Yukardaki uzunca açıklamayı Sayın Mehmet Uysal’ın “İki Seyahatnamede Anadolu’ya Alman Göçmenlerini Yerleştirme Düşüncesi” adlı makalesinden faydalanarak yaptım[1].   Peki, neden yaptım?  Yanıtımı vermeden önce “Yabancıya Toprak Satışının Ağır Maliyetleri” adlı bir yazıma[2] dayanarak yaptığım aşağıdaki açıklamaları okuyalım.

-Bir ülkeye topraklarını sattırma, Batı’nın, Emperyalizm’in tarihî bir sömürme aracıdır. Türkiye de de, uzun yıllardan bu yana, giderek artan bir hızla toprak satılıyor. Bunun anlamı şudur:  Silahla teslim alınamayan Türkiye’nin tapusu parayla, Dolar’la, Avro’yla ele geçiriliyor. “Efendim, toprağı alıp götürmüyorlar ya” savunmasının hiçbir geçerliliği yoktur. Tapuyu almak, bir bakıma toprağı alıp götürmek demektir. Aslında emperyalistin “toprağı götürme”ye de ihtiyacı yoktur, tersine –yukarda gördük- o ülkeye yerleşmek ister; ekonomik ve siyasal egemenliğini kurar, kolonileştirme yollarını arar. “Biz de oralarda toprak alıyoruz” gerekçesi de çürüktür. Bir Türk, Amerika’da ya da başka bir Batı ülkesinde yalnızca mülk sahibi olmak için gayrimenkul alır.
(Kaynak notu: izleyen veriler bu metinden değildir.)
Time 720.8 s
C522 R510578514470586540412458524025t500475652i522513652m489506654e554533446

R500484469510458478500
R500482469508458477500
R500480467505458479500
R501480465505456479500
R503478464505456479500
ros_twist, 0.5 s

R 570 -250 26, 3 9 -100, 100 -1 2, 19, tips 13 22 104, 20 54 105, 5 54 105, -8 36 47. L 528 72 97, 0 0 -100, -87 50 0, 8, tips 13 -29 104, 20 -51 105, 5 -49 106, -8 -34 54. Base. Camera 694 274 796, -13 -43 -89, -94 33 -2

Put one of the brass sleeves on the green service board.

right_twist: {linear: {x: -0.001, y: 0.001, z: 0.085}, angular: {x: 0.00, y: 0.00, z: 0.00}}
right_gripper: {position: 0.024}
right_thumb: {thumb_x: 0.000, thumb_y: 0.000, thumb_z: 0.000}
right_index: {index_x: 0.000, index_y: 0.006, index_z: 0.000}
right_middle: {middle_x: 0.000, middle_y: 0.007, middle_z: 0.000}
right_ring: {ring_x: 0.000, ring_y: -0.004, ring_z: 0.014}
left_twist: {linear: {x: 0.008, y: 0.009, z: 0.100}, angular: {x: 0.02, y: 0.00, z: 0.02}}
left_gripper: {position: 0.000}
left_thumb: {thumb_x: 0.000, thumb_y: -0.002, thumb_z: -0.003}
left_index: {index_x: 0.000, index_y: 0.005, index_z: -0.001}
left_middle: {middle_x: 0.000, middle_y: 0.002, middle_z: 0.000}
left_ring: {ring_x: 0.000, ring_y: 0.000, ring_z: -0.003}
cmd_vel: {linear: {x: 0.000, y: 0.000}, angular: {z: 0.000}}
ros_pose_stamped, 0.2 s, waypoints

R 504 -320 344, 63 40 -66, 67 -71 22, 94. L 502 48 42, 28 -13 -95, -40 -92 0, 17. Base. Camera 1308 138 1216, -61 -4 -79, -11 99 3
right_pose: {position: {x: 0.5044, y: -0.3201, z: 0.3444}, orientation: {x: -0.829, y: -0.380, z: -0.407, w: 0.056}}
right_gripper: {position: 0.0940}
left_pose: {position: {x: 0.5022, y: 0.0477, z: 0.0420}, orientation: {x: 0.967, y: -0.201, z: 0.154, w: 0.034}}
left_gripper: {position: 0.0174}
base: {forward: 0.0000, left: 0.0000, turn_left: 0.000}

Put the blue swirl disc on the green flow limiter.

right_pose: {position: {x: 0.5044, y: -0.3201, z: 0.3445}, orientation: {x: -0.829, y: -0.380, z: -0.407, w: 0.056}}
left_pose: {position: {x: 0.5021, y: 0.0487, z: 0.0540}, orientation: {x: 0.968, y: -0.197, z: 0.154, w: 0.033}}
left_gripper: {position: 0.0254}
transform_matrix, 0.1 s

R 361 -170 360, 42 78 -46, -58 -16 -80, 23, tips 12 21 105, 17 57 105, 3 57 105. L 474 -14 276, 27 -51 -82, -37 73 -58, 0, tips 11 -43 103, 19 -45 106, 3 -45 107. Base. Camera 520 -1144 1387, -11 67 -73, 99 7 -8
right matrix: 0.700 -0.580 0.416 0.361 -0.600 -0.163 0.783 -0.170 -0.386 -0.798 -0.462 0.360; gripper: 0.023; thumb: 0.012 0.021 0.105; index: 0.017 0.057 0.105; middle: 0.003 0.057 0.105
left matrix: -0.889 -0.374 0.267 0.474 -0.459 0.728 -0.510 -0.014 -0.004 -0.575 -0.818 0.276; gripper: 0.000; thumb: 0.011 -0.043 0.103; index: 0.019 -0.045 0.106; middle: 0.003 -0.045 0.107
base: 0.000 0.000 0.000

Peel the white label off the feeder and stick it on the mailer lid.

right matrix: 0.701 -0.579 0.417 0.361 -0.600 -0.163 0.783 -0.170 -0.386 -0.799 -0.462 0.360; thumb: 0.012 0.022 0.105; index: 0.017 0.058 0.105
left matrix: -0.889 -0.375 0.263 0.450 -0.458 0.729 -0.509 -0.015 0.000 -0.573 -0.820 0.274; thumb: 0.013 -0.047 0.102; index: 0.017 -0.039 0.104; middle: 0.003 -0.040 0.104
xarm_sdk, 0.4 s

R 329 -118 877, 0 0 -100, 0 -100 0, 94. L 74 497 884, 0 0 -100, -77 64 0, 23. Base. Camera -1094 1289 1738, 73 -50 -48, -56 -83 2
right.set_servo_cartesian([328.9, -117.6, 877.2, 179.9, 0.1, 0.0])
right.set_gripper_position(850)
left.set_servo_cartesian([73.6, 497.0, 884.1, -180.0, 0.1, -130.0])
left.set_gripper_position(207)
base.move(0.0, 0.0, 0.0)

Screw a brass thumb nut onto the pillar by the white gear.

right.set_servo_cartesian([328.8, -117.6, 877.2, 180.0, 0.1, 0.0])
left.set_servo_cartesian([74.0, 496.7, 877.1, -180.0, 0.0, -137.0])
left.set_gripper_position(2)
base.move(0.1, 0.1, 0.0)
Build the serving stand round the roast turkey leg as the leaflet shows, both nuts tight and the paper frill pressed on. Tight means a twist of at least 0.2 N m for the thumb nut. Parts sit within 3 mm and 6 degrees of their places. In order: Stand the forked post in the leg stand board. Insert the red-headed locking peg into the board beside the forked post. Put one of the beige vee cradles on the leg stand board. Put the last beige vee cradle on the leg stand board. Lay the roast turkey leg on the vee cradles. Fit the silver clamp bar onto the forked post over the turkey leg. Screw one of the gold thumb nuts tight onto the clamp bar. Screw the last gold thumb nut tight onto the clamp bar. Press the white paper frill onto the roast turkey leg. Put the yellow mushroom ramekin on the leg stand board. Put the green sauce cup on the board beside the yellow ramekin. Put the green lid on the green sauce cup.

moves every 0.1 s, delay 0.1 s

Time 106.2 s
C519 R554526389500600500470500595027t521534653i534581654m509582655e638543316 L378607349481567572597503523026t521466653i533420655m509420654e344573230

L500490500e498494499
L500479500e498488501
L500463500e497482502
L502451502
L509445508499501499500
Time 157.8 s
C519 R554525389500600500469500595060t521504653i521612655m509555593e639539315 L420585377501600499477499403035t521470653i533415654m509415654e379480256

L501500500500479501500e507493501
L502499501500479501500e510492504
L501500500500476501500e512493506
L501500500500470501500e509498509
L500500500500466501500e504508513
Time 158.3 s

Oysa bir Alman, bir Amerikalı, bir İngiliz,… öyle olmayabilir. Çünkü bunlar emperyalist, sömürgeci, dünyanın çeşitli bölgeleri hakkında politik hedefleri, gizli planları olan, tarihî açıdan sabıkalı milletlerdir. Almanya’daki işçilerin bu ülkede mülk sahibi olması da gerekçe olarak ileri sürülemez. Çünkü onların Alman toprakları üzerinde hiçbir ideolojik emelleri yoktur. Almanya öyle değildir. Bu devletin Ortadoğu’ya –yukarda gördüğümüz gibi- Türkiye’ye yönelik planları vardır. Üstelik oradaki Türkler üzerinde sıkı bir Almanlaştırma politikası uygulamaktadır.

– Toprak satışının bir maliyeti de yeni azınlıklar yaratmasıdır. İş mülkiyet devriyle bitmez, etnik yığınlar zamanla ülkede yeni azınlık nüfuslar oluşturur; belirli büyüklüklere ulaştıkça, her biri ekonomik ve siyasal taleplerde bulunmaya başlar. Belli bir bölgede nüfus çoğunluğunu elde eden yabancılar, yerel yönetimlerde ve ülke yönetiminde temsil edilme, seçme ve seçilme hakkı taleplerinde bulunabilir.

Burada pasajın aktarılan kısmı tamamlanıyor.